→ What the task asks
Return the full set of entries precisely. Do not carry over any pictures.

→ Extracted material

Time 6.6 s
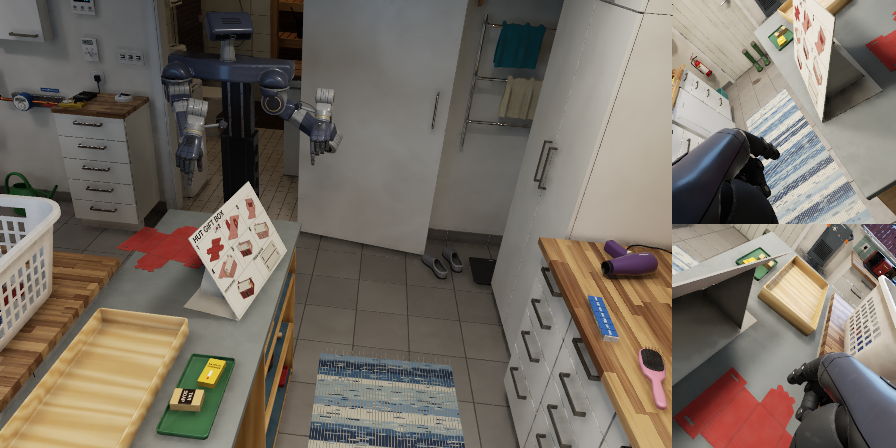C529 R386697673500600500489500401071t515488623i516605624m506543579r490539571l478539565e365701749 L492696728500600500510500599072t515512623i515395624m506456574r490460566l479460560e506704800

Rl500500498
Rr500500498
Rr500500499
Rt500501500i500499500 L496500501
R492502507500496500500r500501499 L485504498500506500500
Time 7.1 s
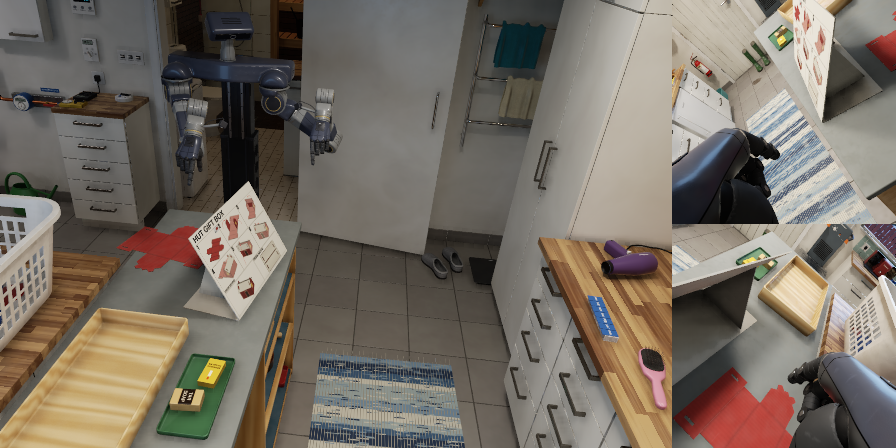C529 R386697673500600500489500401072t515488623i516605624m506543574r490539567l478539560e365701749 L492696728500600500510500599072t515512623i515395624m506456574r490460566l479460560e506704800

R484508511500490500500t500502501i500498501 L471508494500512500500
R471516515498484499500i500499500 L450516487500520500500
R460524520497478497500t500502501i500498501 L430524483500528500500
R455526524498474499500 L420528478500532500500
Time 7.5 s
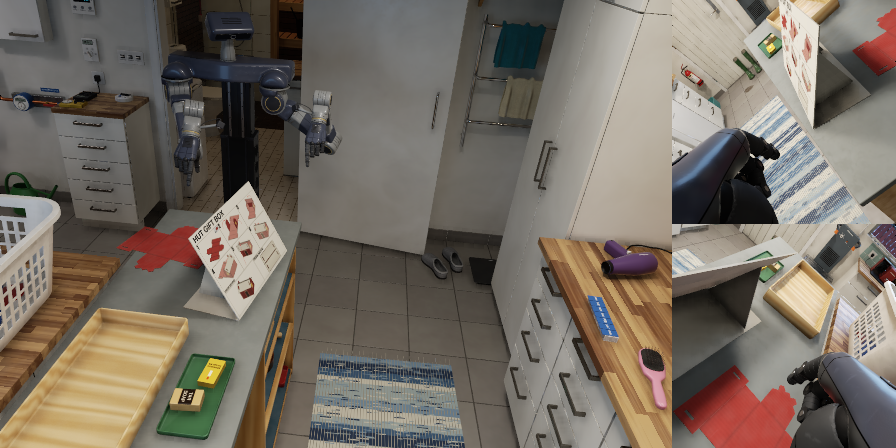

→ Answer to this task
Time 6.6 s
C529 R386697673500600500489500401071t515488623i516605624m506543579r490539571l478539565e365701749 L492696728500600500510500599072t515512623i515395624m506456574r490460566l479460560e506704800

Rl500500498
Rr500500498
Rr500500499
Rt500501500i500499500 L496500501
R492502507500496500500r500501499 L485504498500506500500
Time 7.1 s
C529 R386697673500600500489500401072t515488623i516605624m506543574r490539567l478539560e365701749 L492696728500600500510500599072t515512623i515395624m506456574r490460566l479460560e506704800

R484508511500490500500t500502501i500498501 L471508494500512500500
R471516515498484499500i500499500 L450516487500520500500
R460524520497478497500t500502501i500498501 L430524483500528500500
R455526524498474499500 L420528478500532500500
Time 7.5 s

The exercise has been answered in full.